The current statistics according to the Centers for Disease Control and Prevention (CDC) state that black individuals have 2.6x more cases, 4.7x more hospitalizations, and 2.7x more deaths than white individuals affected by COVID-19. 
A review of the association between ethnicity, incidence, and outcomes of COVID-19 found minority patients had reduced lung function compared to white individuals. Additionally, there could be an association between COVID-19 and glucose-6-phosphate dehydrogenase (G6PD) deficiency, a deficiency seen more often in African, Asian, and Mediterranean patients. Furthermore, minority ethnicities in poorer socioeconomic circumstances are associated with more comorbidities, potentially leading to more COVID-19 cases. 

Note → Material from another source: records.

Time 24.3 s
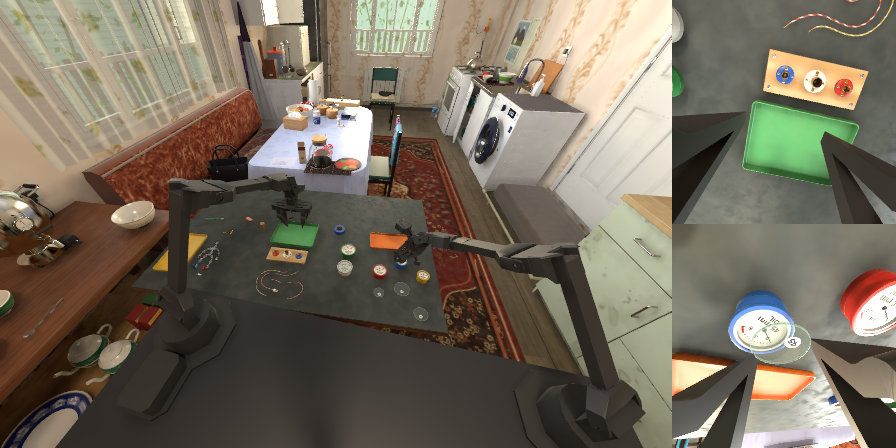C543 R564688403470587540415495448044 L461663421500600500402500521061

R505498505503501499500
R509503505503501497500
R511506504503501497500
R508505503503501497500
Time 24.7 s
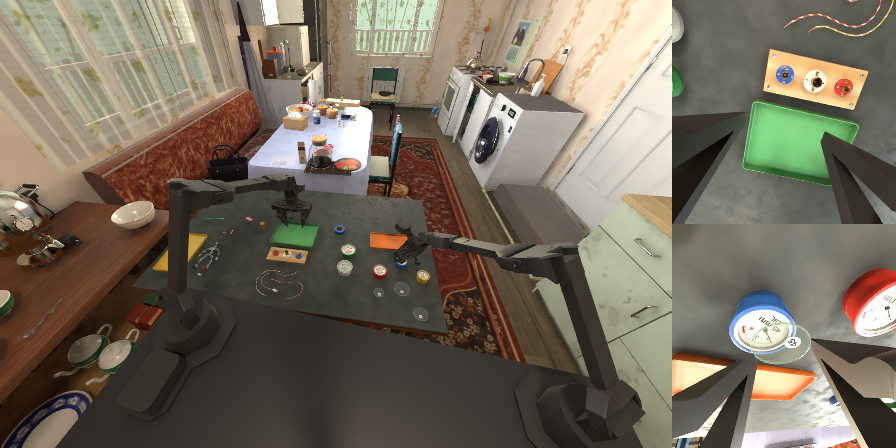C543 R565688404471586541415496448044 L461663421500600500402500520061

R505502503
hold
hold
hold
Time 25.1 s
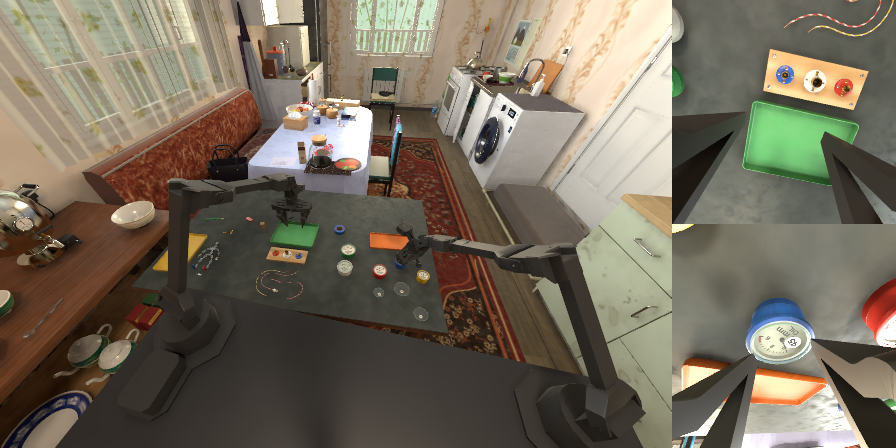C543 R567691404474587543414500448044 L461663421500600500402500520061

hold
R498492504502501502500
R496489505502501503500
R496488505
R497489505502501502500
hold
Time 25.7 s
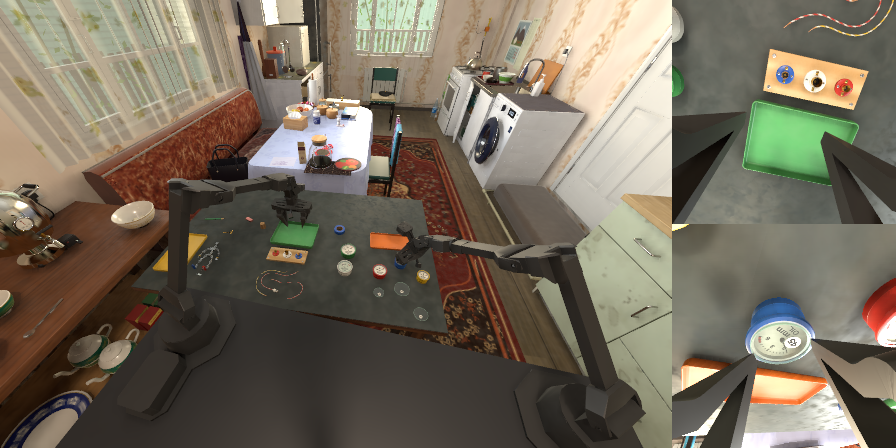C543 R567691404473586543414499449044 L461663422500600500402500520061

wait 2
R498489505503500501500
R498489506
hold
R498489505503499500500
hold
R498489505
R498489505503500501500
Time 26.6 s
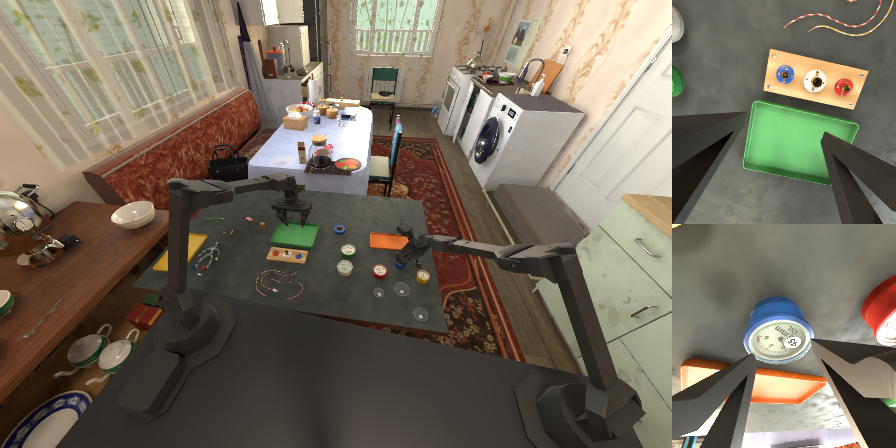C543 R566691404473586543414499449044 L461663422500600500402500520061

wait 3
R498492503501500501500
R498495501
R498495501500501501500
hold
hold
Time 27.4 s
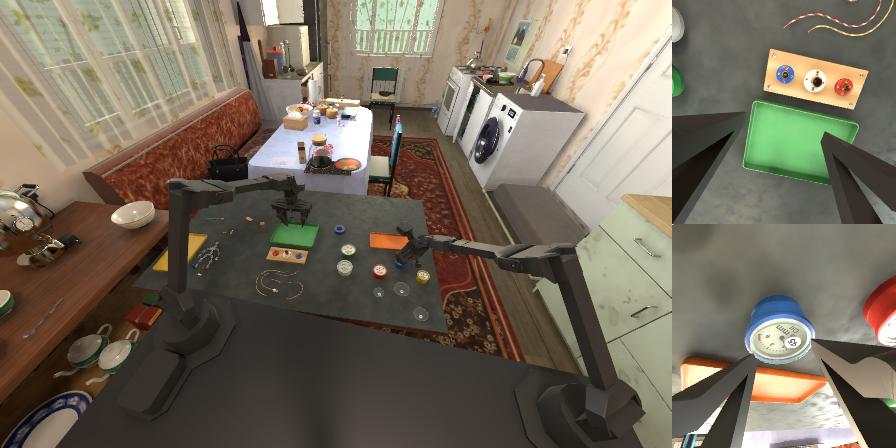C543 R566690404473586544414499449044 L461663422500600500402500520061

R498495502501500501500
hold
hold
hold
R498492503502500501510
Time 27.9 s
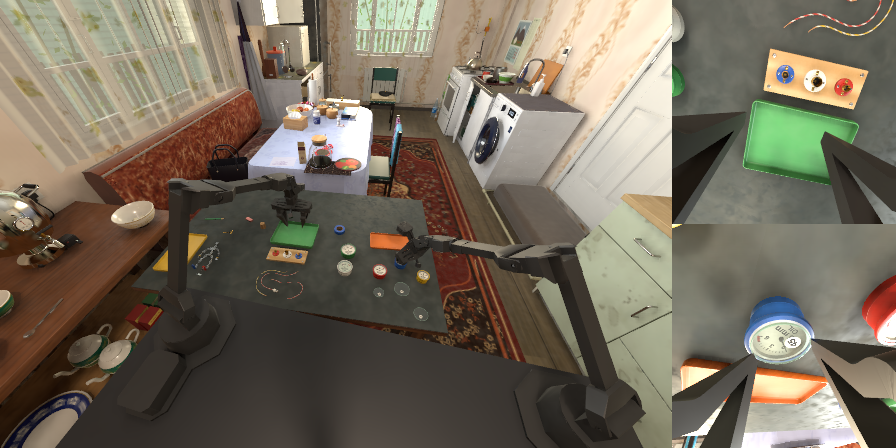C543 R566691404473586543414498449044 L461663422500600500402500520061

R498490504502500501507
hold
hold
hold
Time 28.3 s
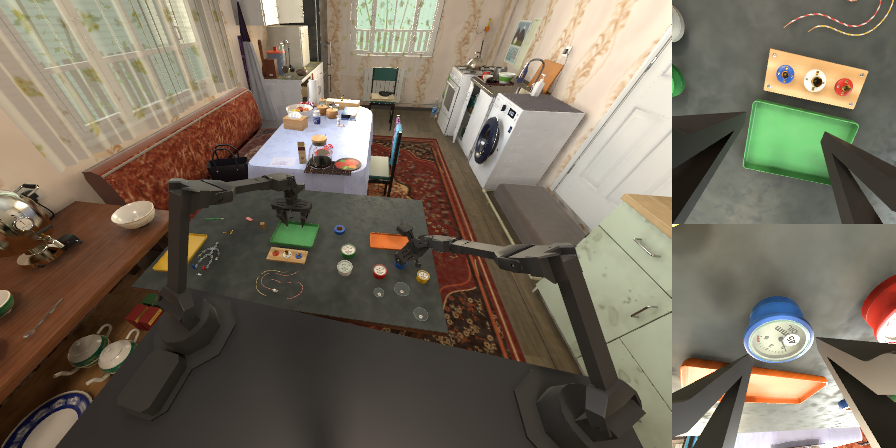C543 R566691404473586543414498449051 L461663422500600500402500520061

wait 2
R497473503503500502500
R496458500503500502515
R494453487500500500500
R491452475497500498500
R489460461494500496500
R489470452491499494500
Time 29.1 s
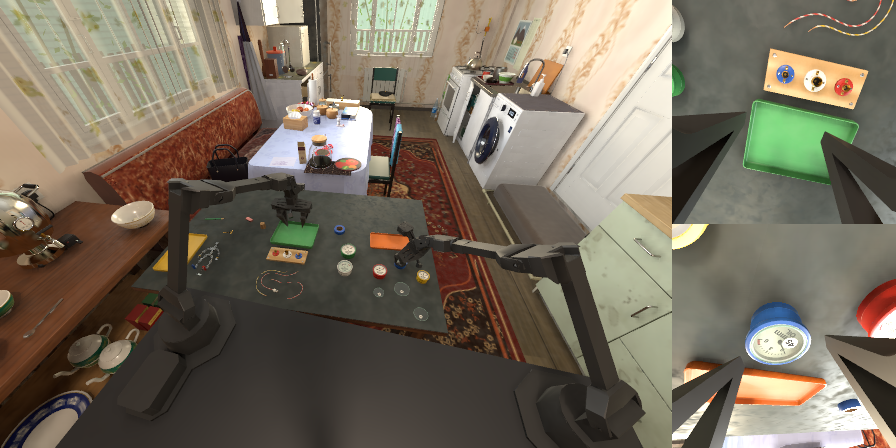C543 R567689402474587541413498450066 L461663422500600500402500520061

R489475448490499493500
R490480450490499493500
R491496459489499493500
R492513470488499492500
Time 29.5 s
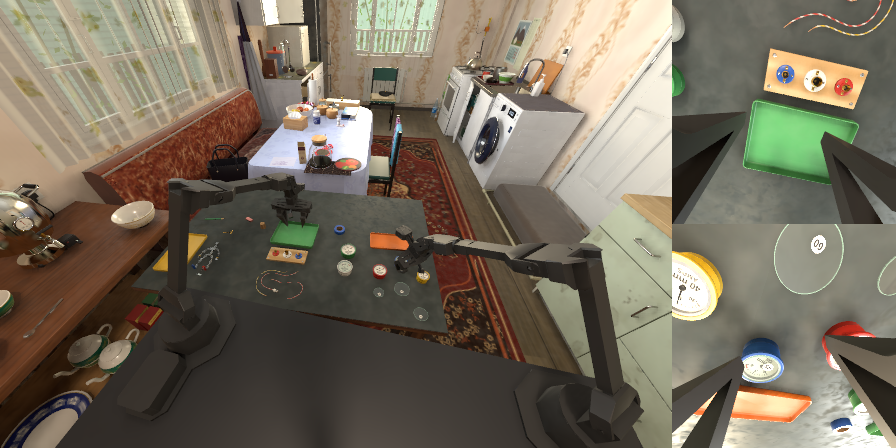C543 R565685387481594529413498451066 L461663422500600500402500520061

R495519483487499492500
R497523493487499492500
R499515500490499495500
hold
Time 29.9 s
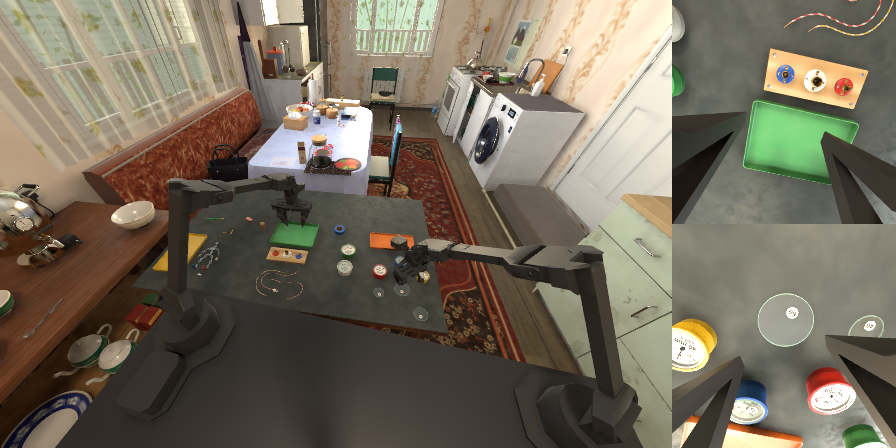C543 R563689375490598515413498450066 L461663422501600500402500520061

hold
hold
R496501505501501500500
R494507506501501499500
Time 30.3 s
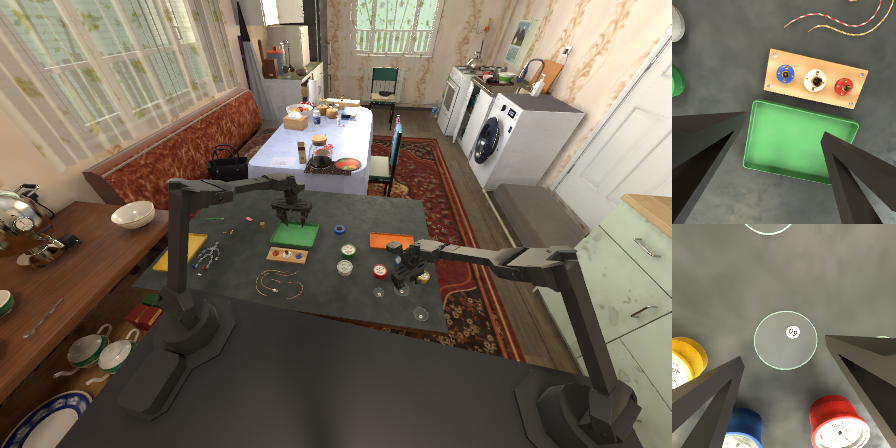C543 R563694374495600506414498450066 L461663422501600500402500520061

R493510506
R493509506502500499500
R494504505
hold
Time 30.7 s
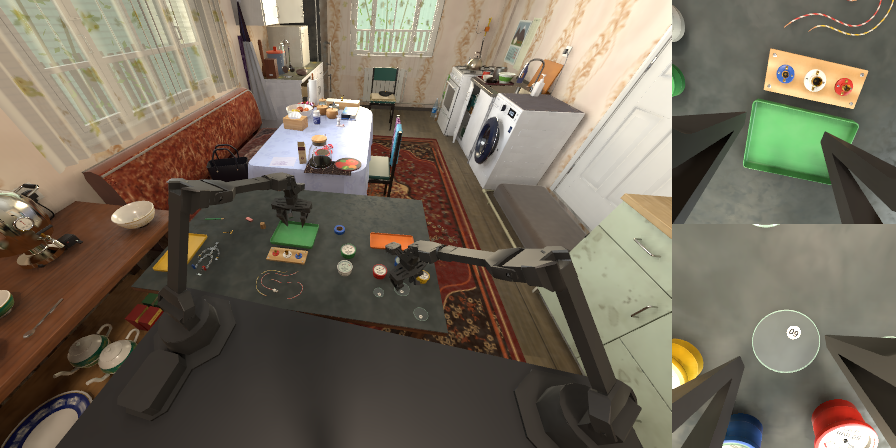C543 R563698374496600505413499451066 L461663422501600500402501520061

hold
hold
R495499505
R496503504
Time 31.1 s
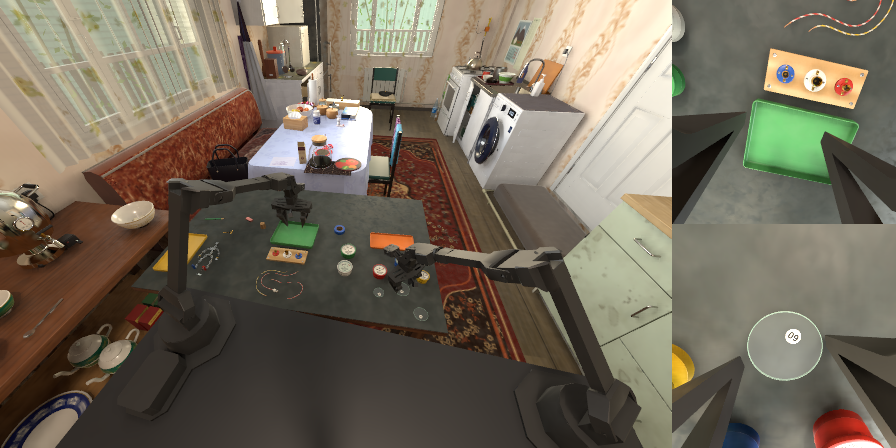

A review article assessing clinical characteristics and morbidity associated with COVID-19 in Detroit found that out of 463 patients, 334 (72.1%) were black. Male sex and older age were significantly associated with mortality, whereas African American race was not. 
According to a Centre of Evidence Based Medicine review, a higher mortality risk from COVID-19 is seen among Black, Asian and Minority Ethnic (BAME) groups, but deaths are not consistent across these groups. Similarly, adverse outcomes were seen for BAME patients in intensive care units and amongst medical staff and Health and Care Workers.
The American Public Media (APM) Research Lab states that for each 100,000 Americans, about 88 Blacks have died from the coronavirus, the highest actual mortality rate of all groups—above Asians (36), Whites (40), Latinos (54), Pacific Islanders (64) and Indigenous people (73). If adjusted for age, Blacks are 3.6 times more likely to have died than Whites.